Chroniques

par bruno serrou

six Sequenze de Luciano Berio
par les solistes de l’Ensemble Intercontemporain

Centre Pompidou, Paris
- 3 décembre 2010
Sequenze de Luciano Berio par les solstes de l'ensemble intercontemporain
© eric marinitsch

L’on doit à l’Ensemble Intercontemporain la première intégrale discographique des Sequenze que Luciano Berio composa entre 1958 et 2002/2003, à l’exception de la dernière, qui n’était pas encore écrite lors de la parution du coffret de 3CD en 1999 sous étiquette Deutsche Gramophon. Certaines d’entre elles furent écrites pour l’un des membres de l’ensemble avec lequel le compositeur italien entretenait des relations privilégiées. Il est donc toujours instructif d’écouter ces pages, d’une difficulté époustouflante alliée à une musicalité transcendante, jouées par les solistes de l’Intercontemporain.
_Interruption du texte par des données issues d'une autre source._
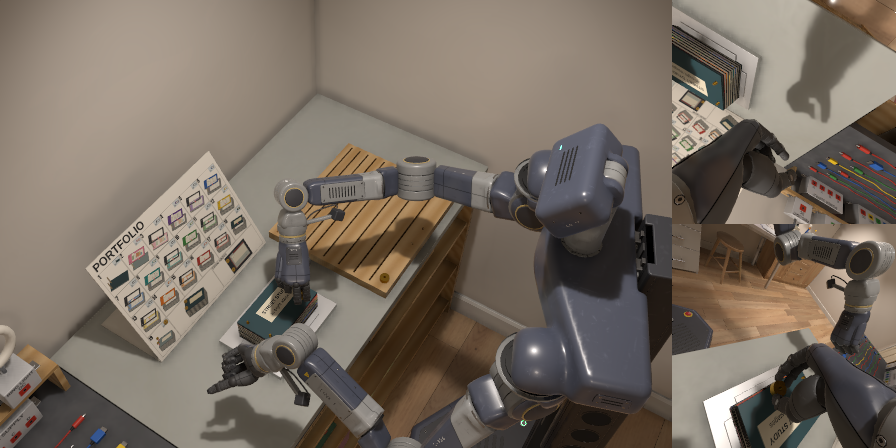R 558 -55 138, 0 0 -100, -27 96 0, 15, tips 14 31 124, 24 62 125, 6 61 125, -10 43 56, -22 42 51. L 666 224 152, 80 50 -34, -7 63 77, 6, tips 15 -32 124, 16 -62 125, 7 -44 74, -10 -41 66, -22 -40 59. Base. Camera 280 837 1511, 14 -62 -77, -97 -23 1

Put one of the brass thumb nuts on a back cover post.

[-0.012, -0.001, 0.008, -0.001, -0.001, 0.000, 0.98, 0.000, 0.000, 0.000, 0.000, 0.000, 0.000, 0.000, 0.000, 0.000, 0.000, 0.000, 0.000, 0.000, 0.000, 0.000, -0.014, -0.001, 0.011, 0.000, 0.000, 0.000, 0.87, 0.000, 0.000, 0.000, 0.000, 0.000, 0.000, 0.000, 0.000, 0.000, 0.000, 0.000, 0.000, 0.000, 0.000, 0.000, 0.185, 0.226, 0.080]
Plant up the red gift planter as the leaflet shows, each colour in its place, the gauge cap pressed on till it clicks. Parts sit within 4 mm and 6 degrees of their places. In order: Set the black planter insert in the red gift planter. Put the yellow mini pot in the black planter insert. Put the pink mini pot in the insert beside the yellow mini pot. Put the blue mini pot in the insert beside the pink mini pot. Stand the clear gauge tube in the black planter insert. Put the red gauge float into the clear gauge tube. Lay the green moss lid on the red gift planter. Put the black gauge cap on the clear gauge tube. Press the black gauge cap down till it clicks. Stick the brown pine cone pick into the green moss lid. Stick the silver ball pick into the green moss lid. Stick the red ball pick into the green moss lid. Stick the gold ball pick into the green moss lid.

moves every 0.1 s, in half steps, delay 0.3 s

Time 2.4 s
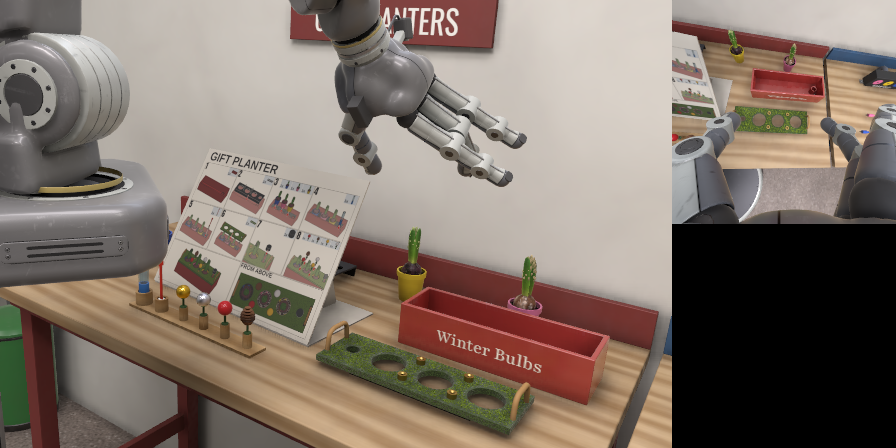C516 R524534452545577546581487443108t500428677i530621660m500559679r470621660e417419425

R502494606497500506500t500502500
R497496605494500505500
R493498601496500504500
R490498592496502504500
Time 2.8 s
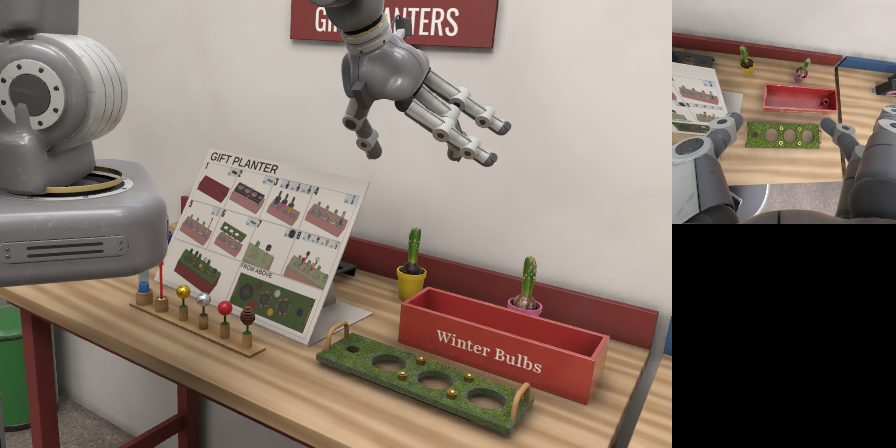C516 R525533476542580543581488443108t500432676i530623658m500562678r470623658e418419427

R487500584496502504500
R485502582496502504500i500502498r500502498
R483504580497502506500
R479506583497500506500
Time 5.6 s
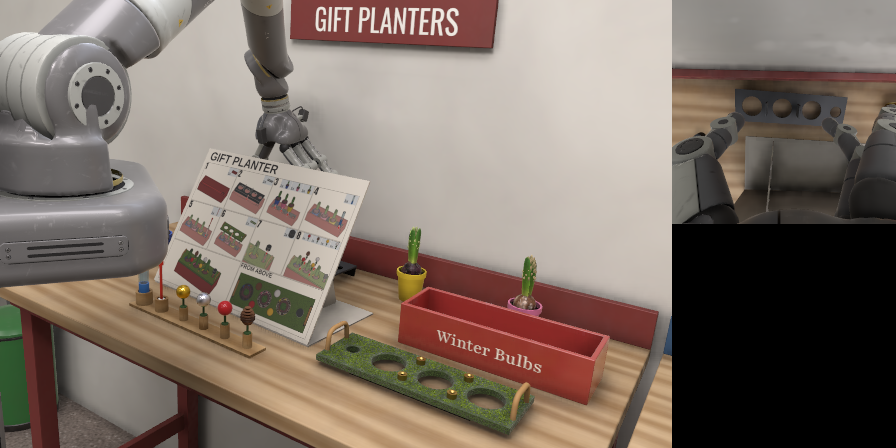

Ce vendredi, devant une salle comble et polyglotte, comme de coutume, six musiciens ont proposé la Sequenza dédiée à son instrument, chacune étant précédée d’un texte introductif italien du poète Edoardo Sanguineti (1930-2010) qui l’enregistra. A travers ce corpus, Berio expérimentait des modes de jeu souvent inédits au moment de leur genèse qui ont fait reculer les limites de la virtuosité et de la musicalité instrumentales, tandis que la structure des œuvres se présente sous la forme de séries de ruptures, comme le laisse entendre le titre séquences qui renvoie aux séquences de champs harmoniques, chacune des partitions étant composée en fonction - et souvent avec la participation - de son commanditaire et dédicataire.
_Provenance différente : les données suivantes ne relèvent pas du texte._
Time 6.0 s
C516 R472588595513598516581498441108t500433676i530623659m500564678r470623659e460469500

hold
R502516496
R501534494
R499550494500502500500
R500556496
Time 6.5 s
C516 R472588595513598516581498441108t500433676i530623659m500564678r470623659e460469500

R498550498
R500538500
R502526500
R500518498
Dans le cadre des cours d’été de Darmstadt où il enseignait alors, Berio conçut en 1958 la Sequenza I pour le flûtiste italien Severino Gazzelloni. Emmanuelle Ophèle en donne une interprétation d’une grande facilité de jeu et de ton, exaltant l’écriture étonnamment polyphonique dont le compositeur a fait usage pour cet instrument d’essence monodique, exploitant «les codes de l’époque baroque qui permettaient d’écrire une fugue à deux voix pour une flûte solo» (Berio). Déception, en revanche, dans la Sequenza VIII pour violon jouée par un Diego Tosi certes virtuose mais si détaché qu’une certaine monotonie s'est très vite immiscée. Composée en 1976, créée au Festival de Royan par Carlo Chiapara, qui en est le dédicataire, cette partition se fonde sur deux notes, la et si, que le jeune violoniste souligne trop systématiquement, aux dépends de la référence au jeu et aux élans de la Partita en ré mineur de Johann Sebastian Bach.

Comme de coutume, Frédérique Cambreling brille par le bruissement aérien de son toucher dans la Sequenza II pour harpe, dédiée en 1962 à Francis Pierre, son créateur, tout comme Alain Damiens dans la Sequenza IXa pour clarinette (la Sequenza IXb est pour saxophone alto), composée et créée en 1980 au Musée d’Orsay par Michel Arrignon - la plus boulézienne des Sequenze. En revanche, Benny Sluchin, s’il exécute avec une sereine aisance la Sequenza V pour trombone de 1966, ne parvient pas à restituer l’humour farceur de la pièce que l’auteur a dédiée au célèbre clown musicien suisse Grock (1880-1959). Enfin, Pierre Strauch brosse une somptueuse Sequenza XIV pour violoncelle, interprétée avec un naturel remarquable, rendant à cette ultime pièce du genre - créée le 28 avril 2002 par son dédicataire, le Sri Lankais Rohan de Saram (ex-violoncelliste du Quatuor Arditti) et révisée en 2003 - toute la vivacité rythmique, dynamique et timbrique d’une variété et d’une virtuosité évanescente.